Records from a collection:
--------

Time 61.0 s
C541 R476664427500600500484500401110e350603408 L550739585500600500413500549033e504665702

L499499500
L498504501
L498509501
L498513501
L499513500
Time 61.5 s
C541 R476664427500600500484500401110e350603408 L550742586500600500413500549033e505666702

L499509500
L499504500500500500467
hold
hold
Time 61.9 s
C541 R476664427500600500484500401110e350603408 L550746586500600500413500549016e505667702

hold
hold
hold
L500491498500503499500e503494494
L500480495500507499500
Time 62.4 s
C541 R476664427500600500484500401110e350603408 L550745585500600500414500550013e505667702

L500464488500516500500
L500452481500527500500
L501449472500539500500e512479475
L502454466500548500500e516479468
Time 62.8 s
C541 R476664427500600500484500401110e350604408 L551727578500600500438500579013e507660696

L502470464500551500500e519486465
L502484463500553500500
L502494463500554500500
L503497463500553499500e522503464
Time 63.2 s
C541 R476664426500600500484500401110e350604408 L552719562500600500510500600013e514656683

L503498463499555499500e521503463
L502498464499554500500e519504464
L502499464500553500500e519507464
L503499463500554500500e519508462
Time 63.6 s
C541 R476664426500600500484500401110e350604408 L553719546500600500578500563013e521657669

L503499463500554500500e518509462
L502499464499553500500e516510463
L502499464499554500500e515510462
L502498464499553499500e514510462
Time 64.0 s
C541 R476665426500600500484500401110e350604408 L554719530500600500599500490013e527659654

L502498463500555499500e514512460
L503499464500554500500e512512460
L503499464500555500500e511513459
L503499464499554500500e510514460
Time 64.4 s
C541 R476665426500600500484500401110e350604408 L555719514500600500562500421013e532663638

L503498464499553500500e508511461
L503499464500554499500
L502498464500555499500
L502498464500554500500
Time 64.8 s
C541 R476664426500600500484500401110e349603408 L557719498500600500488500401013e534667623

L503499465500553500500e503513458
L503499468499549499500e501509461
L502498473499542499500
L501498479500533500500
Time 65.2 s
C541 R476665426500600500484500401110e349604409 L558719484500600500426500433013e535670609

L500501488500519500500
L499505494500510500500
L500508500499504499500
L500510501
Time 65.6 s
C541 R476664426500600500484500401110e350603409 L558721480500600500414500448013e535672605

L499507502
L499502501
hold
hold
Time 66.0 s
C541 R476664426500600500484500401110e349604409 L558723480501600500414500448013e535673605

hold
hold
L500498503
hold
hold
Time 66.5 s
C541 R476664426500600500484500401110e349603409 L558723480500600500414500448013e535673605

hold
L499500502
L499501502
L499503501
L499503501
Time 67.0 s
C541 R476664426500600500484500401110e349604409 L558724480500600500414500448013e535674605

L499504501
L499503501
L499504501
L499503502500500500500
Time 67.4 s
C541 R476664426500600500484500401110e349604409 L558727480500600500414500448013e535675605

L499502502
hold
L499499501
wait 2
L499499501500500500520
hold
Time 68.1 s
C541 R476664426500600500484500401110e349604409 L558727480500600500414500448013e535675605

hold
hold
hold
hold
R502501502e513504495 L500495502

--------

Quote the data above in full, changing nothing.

Time 61.0 s
C541 R476664427500600500484500401110e350603408 L550739585500600500413500549033e504665702

L499499500
L498504501
L498509501
L498513501
L499513500
Time 61.5 s
C541 R476664427500600500484500401110e350603408 L550742586500600500413500549033e505666702

L499509500
L499504500500500500467
hold
hold
Time 61.9 s
C541 R476664427500600500484500401110e350603408 L550746586500600500413500549016e505667702

hold
hold
hold
L500491498500503499500e503494494
L500480495500507499500
Time 62.4 s
C541 R476664427500600500484500401110e350603408 L550745585500600500414500550013e505667702

L500464488500516500500
L500452481500527500500
L501449472500539500500e512479475
L502454466500548500500e516479468
Time 62.8 s
C541 R476664427500600500484500401110e350604408 L551727578500600500438500579013e507660696

L502470464500551500500e519486465
L502484463500553500500
L502494463500554500500
L503497463500553499500e522503464
Time 63.2 s
C541 R476664426500600500484500401110e350604408 L552719562500600500510500600013e514656683

L503498463499555499500e521503463
L502498464499554500500e519504464
L502499464500553500500e519507464
L503499463500554500500e519508462
Time 63.6 s
C541 R476664426500600500484500401110e350604408 L553719546500600500578500563013e521657669

L503499463500554500500e518509462
L502499464499553500500e516510463
L502499464499554500500e515510462
L502498464499553499500e514510462
Time 64.0 s
C541 R476665426500600500484500401110e350604408 L554719530500600500599500490013e527659654

L502498463500555499500e514512460
L503499464500554500500e512512460
L503499464500555500500e511513459
L503499464499554500500e510514460
Time 64.4 s
C541 R476665426500600500484500401110e350604408 L555719514500600500562500421013e532663638

L503498464499553500500e508511461
L503499464500554499500
L502498464500555499500
L502498464500554500500
Time 64.8 s
C541 R476664426500600500484500401110e349603408 L557719498500600500488500401013e534667623

L503499465500553500500e503513458
L503499468499549499500e501509461
L502498473499542499500
L501498479500533500500
Time 65.2 s
C541 R476665426500600500484500401110e349604409 L558719484500600500426500433013e535670609

L500501488500519500500
L499505494500510500500
L500508500499504499500
L500510501
Time 65.6 s
C541 R476664426500600500484500401110e350603409 L558721480500600500414500448013e535672605

L499507502
L499502501
hold
hold
Time 66.0 s
C541 R476664426500600500484500401110e349604409 L558723480501600500414500448013e535673605

hold
hold
L500498503
hold
hold
Time 66.5 s
C541 R476664426500600500484500401110e349603409 L558723480500600500414500448013e535673605

hold
L499500502
L499501502
L499503501
L499503501
Time 67.0 s
C541 R476664426500600500484500401110e349604409 L558724480500600500414500448013e535674605

L499504501
L499503501
L499504501
L499503502500500500500
Time 67.4 s
C541 R476664426500600500484500401110e349604409 L558727480500600500414500448013e535675605

L499502502
hold
L499499501
wait 2
L499499501500500500520
hold
Time 68.1 s
C541 R476664426500600500484500401110e349604409 L558727480500600500414500448013e535675605

hold
hold
hold
hold
R502501502e513504495 L500495502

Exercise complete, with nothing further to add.